Regarding the novelty of the methods, we respectfully note that our Skeletensor method is quite different from the symmetrization procedure in the standard spectral algorithm for HMMs based on tensor decomposition. In particular handling the asymmetry of the matrices is considerably more delicate in our algorithm. We would also like to point out that Reviewer 1 wrote that both the Skeletensor and Product Projections arguments were novel to him/her.

Reviewer 4:

We would like to point out that the model we study is applicable to many problems in biology as described in our response to Reviewer 1.

Reviewer 5:

Regarding the novelty of the methods, please see our response to Reviewer 3.

Thank you for the suggestions - we will improve the motivation of the model in the final version. Briefly, biological sequences are not fixed length - for example, different species like mouse and pig have different lengths from human.

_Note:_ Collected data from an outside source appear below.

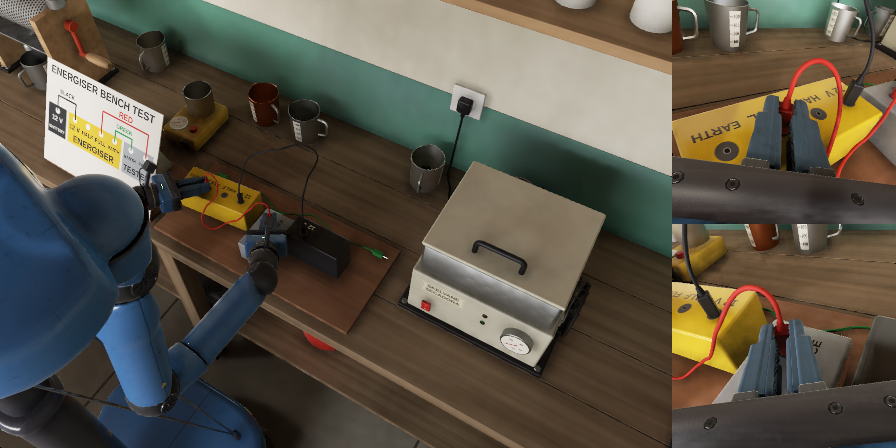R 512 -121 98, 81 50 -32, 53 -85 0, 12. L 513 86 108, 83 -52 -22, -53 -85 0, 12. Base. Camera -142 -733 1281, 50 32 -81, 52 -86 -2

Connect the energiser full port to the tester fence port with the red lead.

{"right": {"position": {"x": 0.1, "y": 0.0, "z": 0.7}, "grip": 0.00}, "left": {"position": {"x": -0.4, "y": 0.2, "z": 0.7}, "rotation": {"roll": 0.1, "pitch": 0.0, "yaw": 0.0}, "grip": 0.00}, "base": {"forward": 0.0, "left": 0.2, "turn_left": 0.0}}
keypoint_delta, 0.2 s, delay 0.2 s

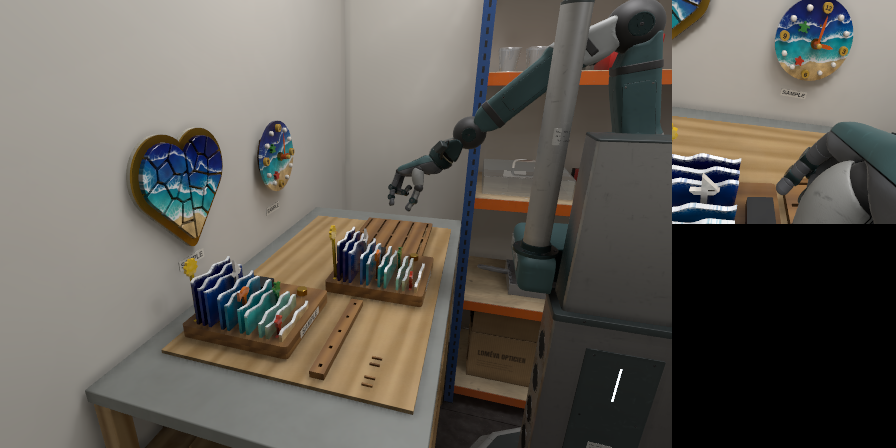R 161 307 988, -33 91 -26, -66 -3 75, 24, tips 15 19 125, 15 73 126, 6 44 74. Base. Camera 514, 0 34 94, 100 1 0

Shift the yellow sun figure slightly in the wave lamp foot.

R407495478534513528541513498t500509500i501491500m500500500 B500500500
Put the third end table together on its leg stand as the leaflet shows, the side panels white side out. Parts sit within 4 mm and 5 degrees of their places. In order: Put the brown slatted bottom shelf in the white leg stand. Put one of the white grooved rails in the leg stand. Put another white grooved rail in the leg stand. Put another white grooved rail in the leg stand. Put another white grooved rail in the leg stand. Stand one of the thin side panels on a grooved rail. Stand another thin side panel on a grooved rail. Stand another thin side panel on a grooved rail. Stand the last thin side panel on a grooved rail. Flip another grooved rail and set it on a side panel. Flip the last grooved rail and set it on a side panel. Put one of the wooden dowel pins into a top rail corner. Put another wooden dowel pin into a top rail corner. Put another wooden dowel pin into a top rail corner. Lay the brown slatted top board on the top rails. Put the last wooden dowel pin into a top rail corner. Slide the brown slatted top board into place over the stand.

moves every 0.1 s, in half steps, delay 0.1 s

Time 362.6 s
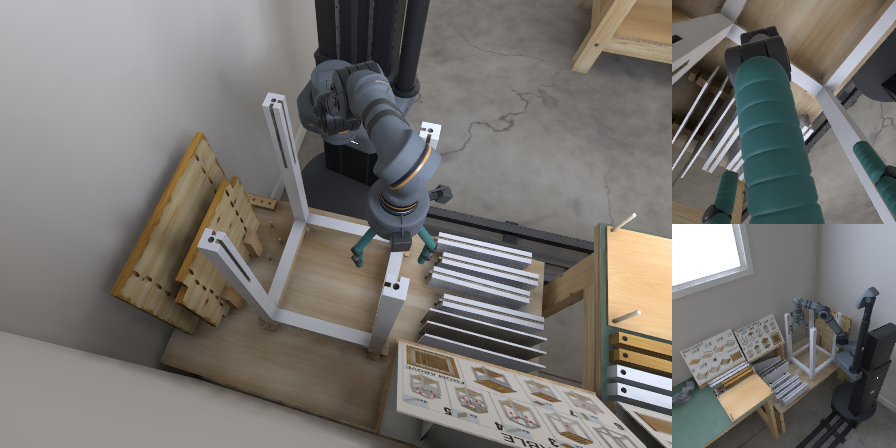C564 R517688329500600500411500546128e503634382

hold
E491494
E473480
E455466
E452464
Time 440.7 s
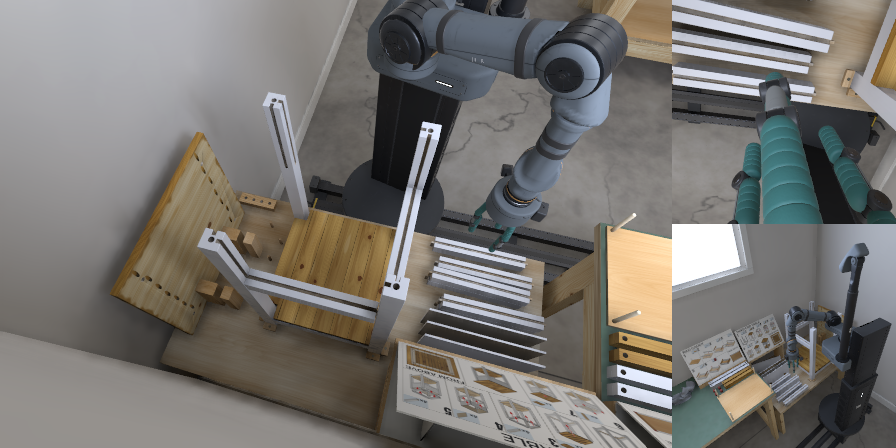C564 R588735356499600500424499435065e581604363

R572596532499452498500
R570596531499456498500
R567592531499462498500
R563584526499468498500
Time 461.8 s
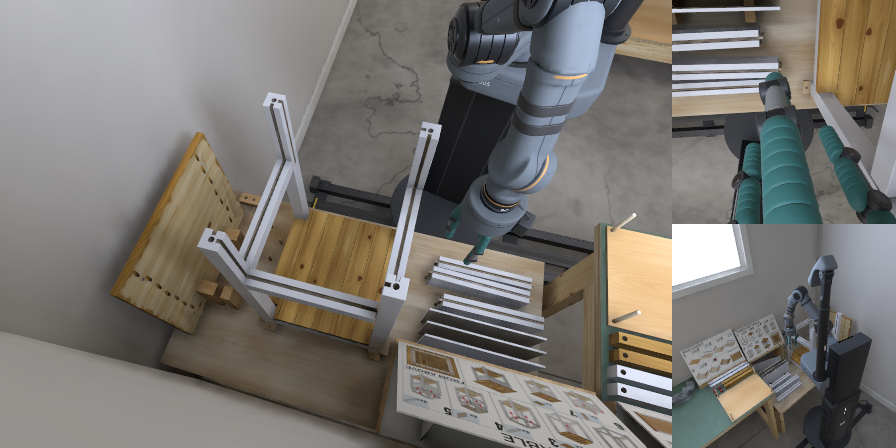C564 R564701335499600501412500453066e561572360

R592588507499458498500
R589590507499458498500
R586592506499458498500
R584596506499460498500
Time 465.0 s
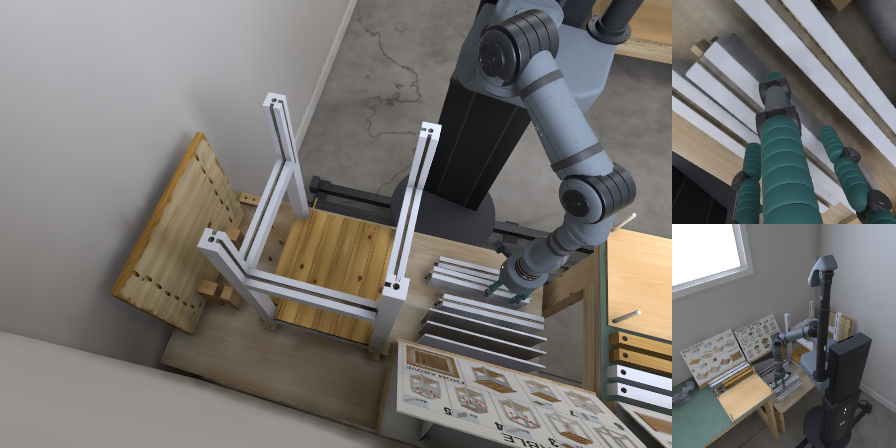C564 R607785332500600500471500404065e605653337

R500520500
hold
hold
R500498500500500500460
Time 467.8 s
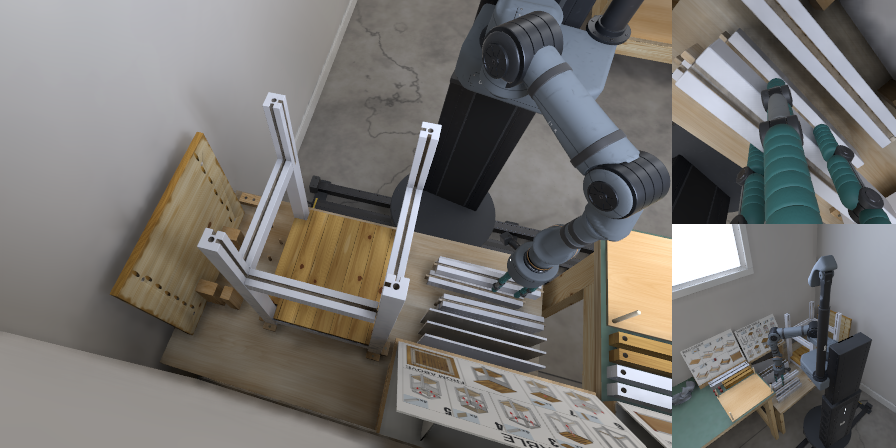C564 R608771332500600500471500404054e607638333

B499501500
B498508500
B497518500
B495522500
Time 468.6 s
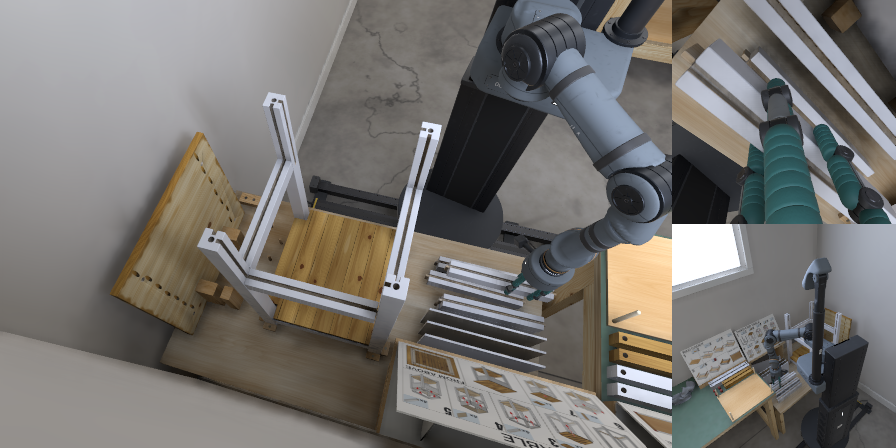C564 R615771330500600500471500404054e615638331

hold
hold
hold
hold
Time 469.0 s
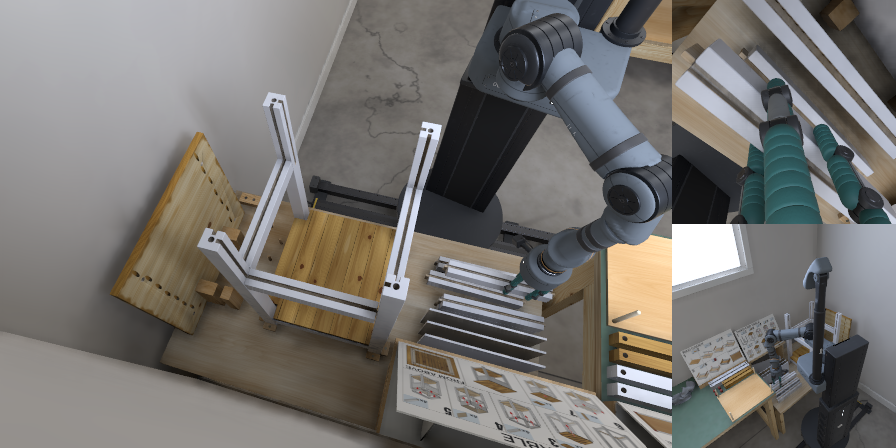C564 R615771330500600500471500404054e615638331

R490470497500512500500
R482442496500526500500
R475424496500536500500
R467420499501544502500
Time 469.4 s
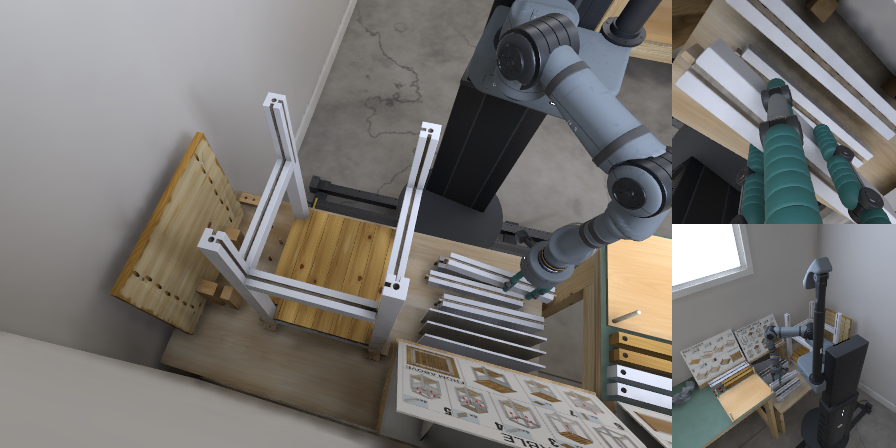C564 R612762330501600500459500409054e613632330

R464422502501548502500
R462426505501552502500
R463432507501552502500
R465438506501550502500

Also, trees are a classic probabilistic model in biology and are commonly used to model relationships between cell types or species. In addition to Biesinger et al. BMC Bioinformatics 2013 cited above, other prominent examples that combine trees and (generalizations of) HMMs in biology include Siepel et al. Evolutionarily conserved elements in vertebrate, insect, worm, and yeast genomes, Genome Research, 2005 and Pedersen et al. Identification and classification of conserved RNA secondary structures in the human genome, PLoS Computational Biology, 2006. Previous methods in biology typically used the EM algorithm.